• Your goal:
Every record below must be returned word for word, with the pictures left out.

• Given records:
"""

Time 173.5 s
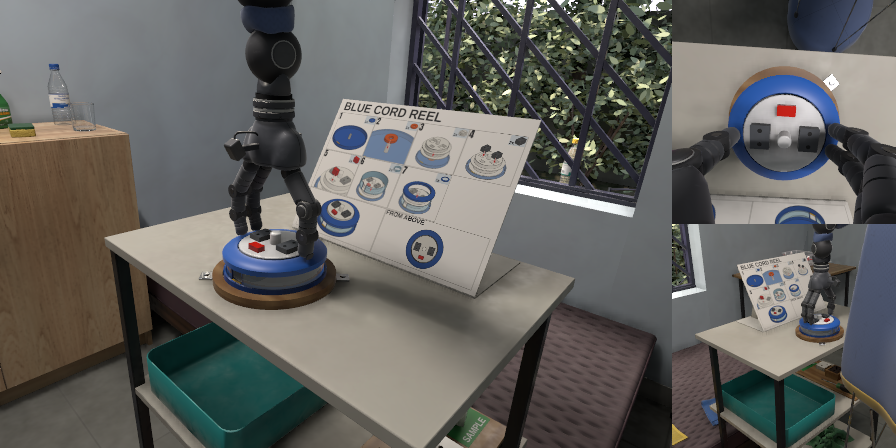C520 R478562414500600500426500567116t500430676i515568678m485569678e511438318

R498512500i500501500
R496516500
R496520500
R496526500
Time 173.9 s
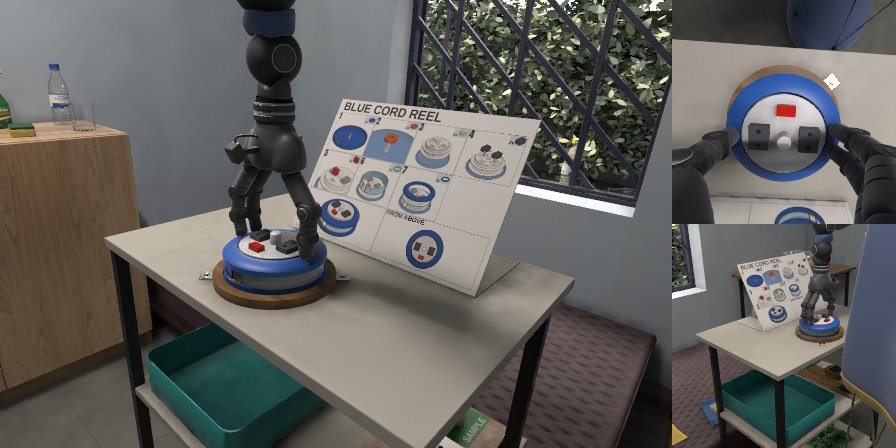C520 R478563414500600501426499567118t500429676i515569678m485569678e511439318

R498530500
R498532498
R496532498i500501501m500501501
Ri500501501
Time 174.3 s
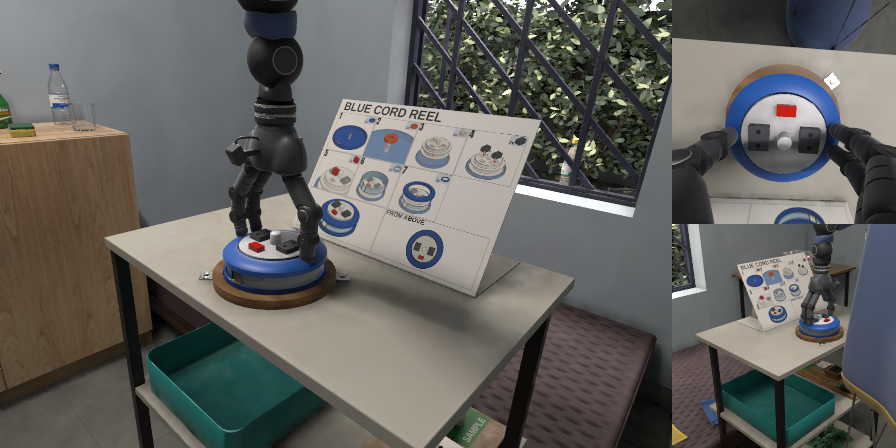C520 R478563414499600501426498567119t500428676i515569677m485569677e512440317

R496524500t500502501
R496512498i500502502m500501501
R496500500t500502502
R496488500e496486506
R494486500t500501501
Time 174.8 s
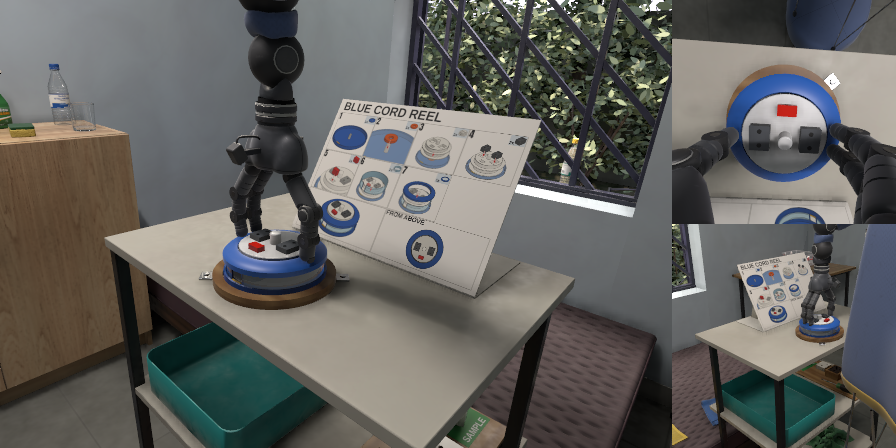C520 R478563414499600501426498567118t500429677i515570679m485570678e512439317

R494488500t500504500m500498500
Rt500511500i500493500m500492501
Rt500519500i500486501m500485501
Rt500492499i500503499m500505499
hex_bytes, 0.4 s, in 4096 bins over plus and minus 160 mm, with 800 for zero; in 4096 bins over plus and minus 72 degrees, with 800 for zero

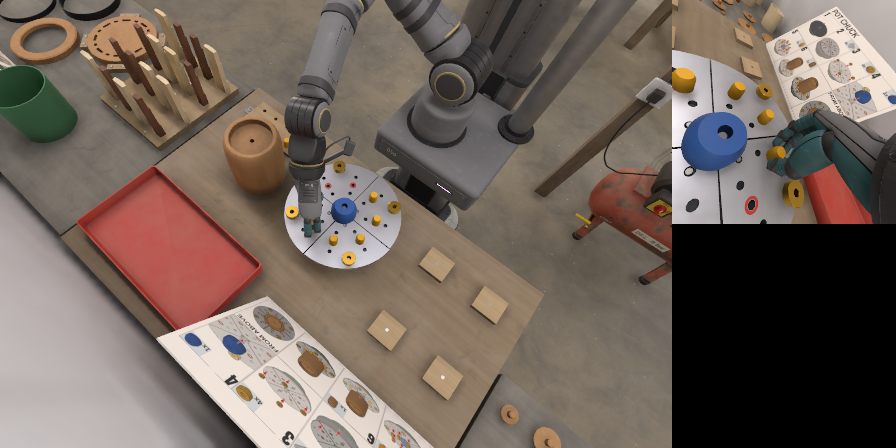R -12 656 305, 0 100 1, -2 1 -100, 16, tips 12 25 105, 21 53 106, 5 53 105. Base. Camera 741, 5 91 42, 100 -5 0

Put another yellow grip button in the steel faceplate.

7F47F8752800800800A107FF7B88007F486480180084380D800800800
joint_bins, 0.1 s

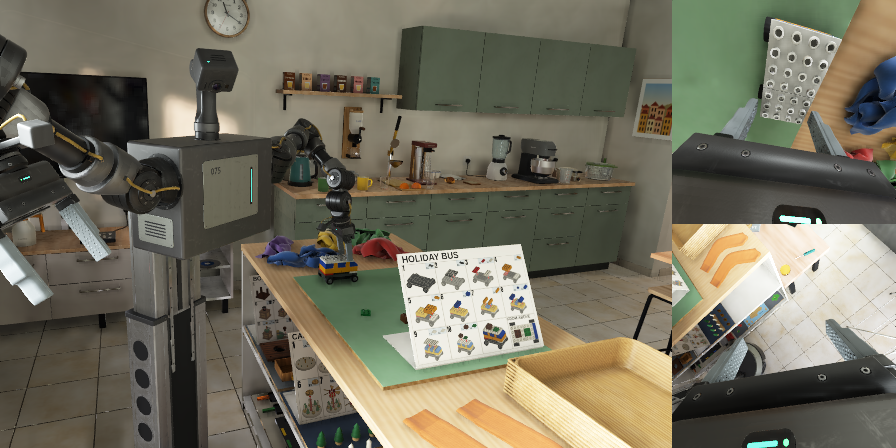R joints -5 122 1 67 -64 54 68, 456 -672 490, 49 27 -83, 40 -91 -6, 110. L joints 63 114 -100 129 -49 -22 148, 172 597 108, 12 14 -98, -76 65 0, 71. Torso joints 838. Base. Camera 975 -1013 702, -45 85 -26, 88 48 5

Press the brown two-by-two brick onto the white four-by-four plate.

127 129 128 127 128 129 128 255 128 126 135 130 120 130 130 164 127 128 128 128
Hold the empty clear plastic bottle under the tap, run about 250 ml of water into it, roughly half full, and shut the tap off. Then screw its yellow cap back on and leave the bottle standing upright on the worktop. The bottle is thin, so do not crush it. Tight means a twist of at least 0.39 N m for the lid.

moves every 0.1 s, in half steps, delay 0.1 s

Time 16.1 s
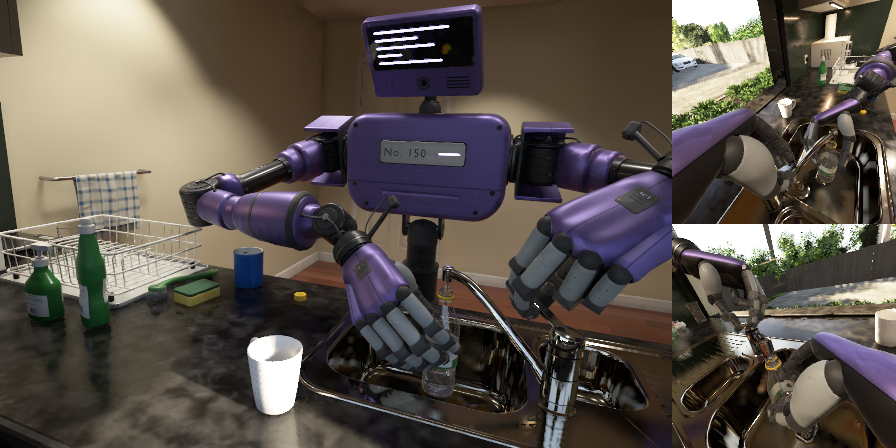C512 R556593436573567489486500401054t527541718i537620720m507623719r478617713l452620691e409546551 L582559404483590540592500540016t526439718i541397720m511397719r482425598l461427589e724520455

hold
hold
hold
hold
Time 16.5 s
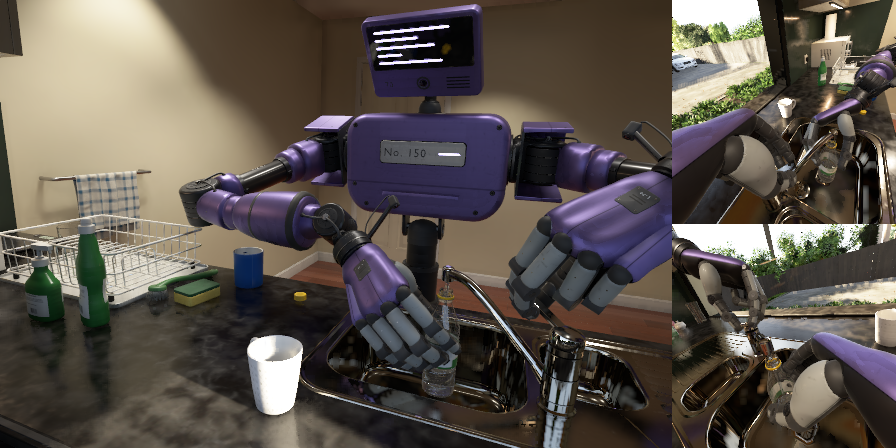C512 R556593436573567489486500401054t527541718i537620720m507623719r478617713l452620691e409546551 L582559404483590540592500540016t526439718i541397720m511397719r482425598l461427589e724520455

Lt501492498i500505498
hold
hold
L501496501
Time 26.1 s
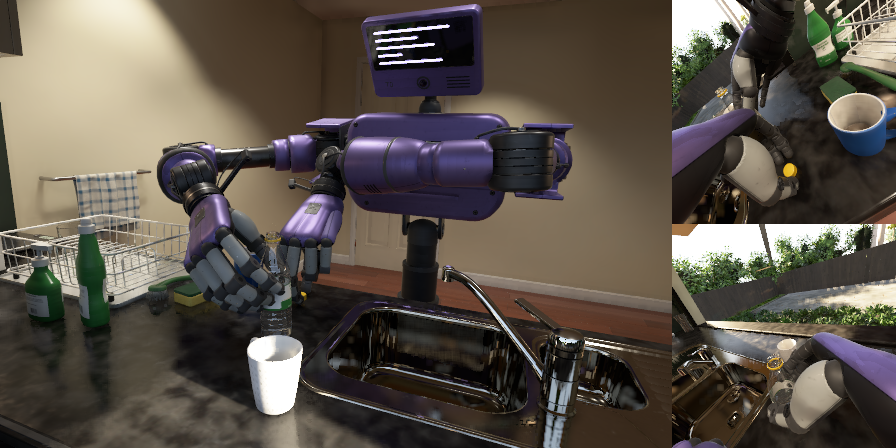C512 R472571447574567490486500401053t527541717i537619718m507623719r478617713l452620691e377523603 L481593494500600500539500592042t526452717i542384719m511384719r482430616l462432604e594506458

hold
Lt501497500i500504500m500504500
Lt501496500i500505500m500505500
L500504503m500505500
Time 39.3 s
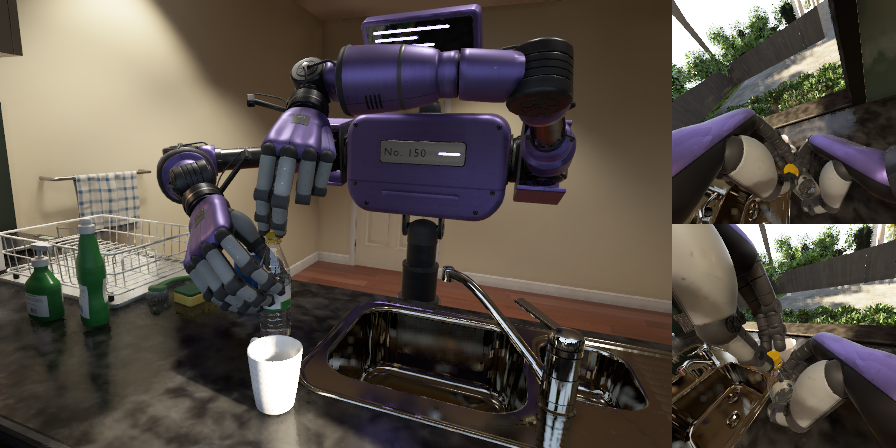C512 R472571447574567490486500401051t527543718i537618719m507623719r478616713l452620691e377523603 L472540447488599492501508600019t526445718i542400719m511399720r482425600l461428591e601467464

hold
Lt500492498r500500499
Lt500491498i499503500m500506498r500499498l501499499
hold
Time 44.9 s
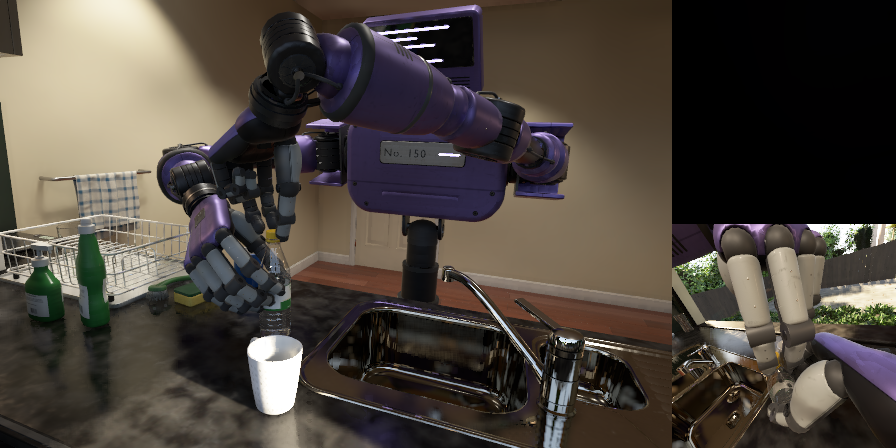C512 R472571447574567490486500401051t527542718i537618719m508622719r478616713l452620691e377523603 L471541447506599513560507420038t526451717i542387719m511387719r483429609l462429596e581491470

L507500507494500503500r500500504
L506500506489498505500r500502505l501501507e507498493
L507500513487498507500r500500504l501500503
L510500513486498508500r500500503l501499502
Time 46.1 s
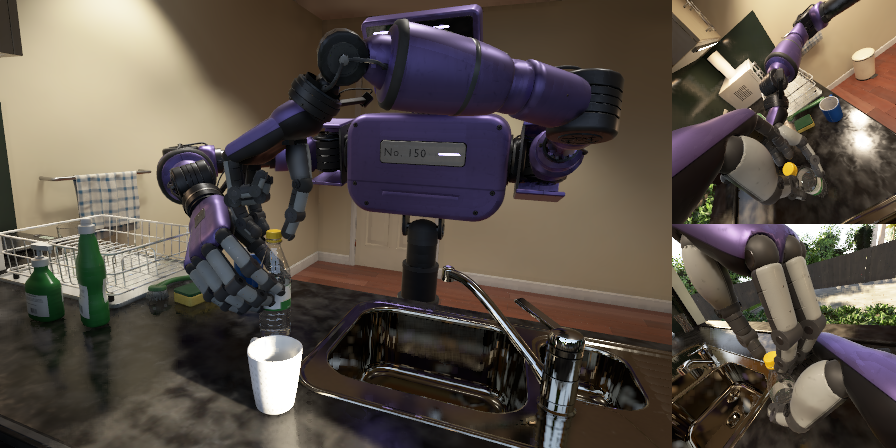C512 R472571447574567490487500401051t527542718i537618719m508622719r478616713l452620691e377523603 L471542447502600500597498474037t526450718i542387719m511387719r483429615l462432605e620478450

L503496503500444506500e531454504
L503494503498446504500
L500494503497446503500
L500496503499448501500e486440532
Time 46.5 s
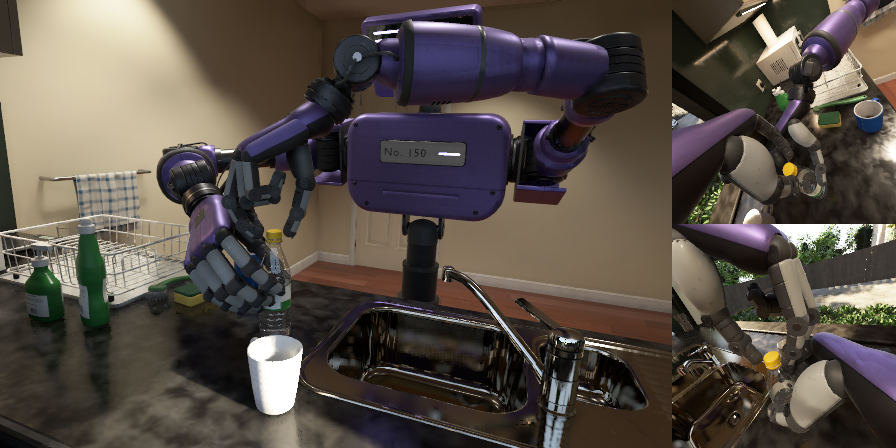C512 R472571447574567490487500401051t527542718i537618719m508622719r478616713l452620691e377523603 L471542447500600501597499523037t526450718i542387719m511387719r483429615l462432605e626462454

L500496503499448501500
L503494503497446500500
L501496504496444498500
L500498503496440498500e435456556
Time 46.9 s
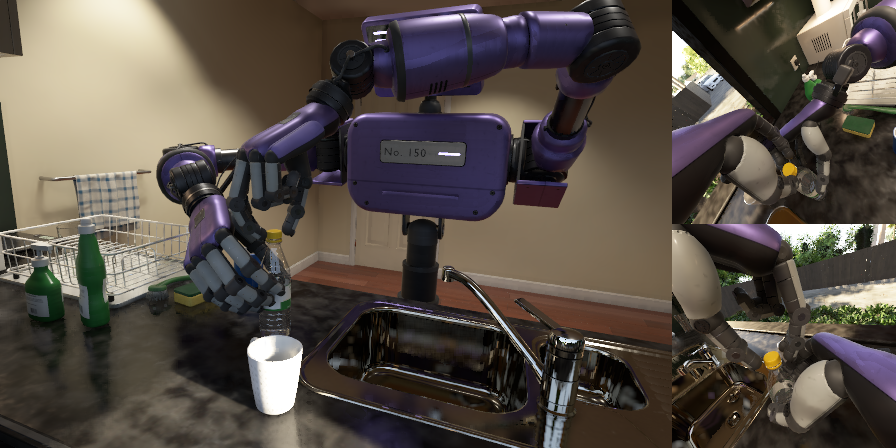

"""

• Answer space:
Time 173.5 s
C520 R478562414500600500426500567116t500430676i515568678m485569678e511438318

R498512500i500501500
R496516500
R496520500
R496526500
Time 173.9 s
C520 R478563414500600501426499567118t500429676i515569678m485569678e511439318

R498530500
R498532498
R496532498i500501501m500501501
Ri500501501
Time 174.3 s
C520 R478563414499600501426498567119t500428676i515569677m485569677e512440317

R496524500t500502501
R496512498i500502502m500501501
R496500500t500502502
R496488500e496486506
R494486500t500501501
Time 174.8 s
C520 R478563414499600501426498567118t500429677i515570679m485570678e512439317

R494488500t500504500m500498500
Rt500511500i500493500m500492501
Rt500519500i500486501m500485501
Rt500492499i500503499m500505499
hex_bytes, 0.4 s, in 4096 bins over plus and minus 160 mm, with 800 for zero; in 4096 bins over plus and minus 72 degrees, with 800 for zero

R -12 656 305, 0 100 1, -2 1 -100, 16, tips 12 25 105, 21 53 106, 5 53 105. Base. Camera 741, 5 91 42, 100 -5 0

Put another yellow grip button in the steel faceplate.

7F47F8752800800800A107FF7B88007F486480180084380D800800800
joint_bins, 0.1 s

R joints -5 122 1 67 -64 54 68, 456 -672 490, 49 27 -83, 40 -91 -6, 110. L joints 63 114 -100 129 -49 -22 148, 172 597 108, 12 14 -98, -76 65 0, 71. Torso joints 838. Base. Camera 975 -1013 702, -45 85 -26, 88 48 5

Press the brown two-by-two brick onto the white four-by-four plate.

127 129 128 127 128 129 128 255 128 126 135 130 120 130 130 164 127 128 128 128
Hold the empty clear plastic bottle under the tap, run about 250 ml of water into it, roughly half full, and shut the tap off. Then screw its yellow cap back on and leave the bottle standing upright on the worktop. The bottle is thin, so do not crush it. Tight means a twist of at least 0.39 N m for the lid.

moves every 0.1 s, in half steps, delay 0.1 s

Time 16.1 s
C512 R556593436573567489486500401054t527541718i537620720m507623719r478617713l452620691e409546551 L582559404483590540592500540016t526439718i541397720m511397719r482425598l461427589e724520455

hold
hold
hold
hold
Time 16.5 s
C512 R556593436573567489486500401054t527541718i537620720m507623719r478617713l452620691e409546551 L582559404483590540592500540016t526439718i541397720m511397719r482425598l461427589e724520455

Lt501492498i500505498
hold
hold
L501496501
Time 26.1 s
C512 R472571447574567490486500401053t527541717i537619718m507623719r478617713l452620691e377523603 L481593494500600500539500592042t526452717i542384719m511384719r482430616l462432604e594506458

hold
Lt501497500i500504500m500504500
Lt501496500i500505500m500505500
L500504503m500505500
Time 39.3 s
C512 R472571447574567490486500401051t527543718i537618719m507623719r478616713l452620691e377523603 L472540447488599492501508600019t526445718i542400719m511399720r482425600l461428591e601467464

hold
Lt500492498r500500499
Lt500491498i499503500m500506498r500499498l501499499
hold
Time 44.9 s
C512 R472571447574567490486500401051t527542718i537618719m508622719r478616713l452620691e377523603 L471541447506599513560507420038t526451717i542387719m511387719r483429609l462429596e581491470

L507500507494500503500r500500504
L506500506489498505500r500502505l501501507e507498493
L507500513487498507500r500500504l501500503
L510500513486498508500r500500503l501499502
Time 46.1 s
C512 R472571447574567490487500401051t527542718i537618719m508622719r478616713l452620691e377523603 L471542447502600500597498474037t526450718i542387719m511387719r483429615l462432605e620478450

L503496503500444506500e531454504
L503494503498446504500
L500494503497446503500
L500496503499448501500e486440532
Time 46.5 s
C512 R472571447574567490487500401051t527542718i537618719m508622719r478616713l452620691e377523603 L471542447500600501597499523037t526450718i542387719m511387719r483429615l462432605e626462454

L500496503499448501500
L503494503497446500500
L501496504496444498500
L500498503496440498500e435456556
Time 46.9 s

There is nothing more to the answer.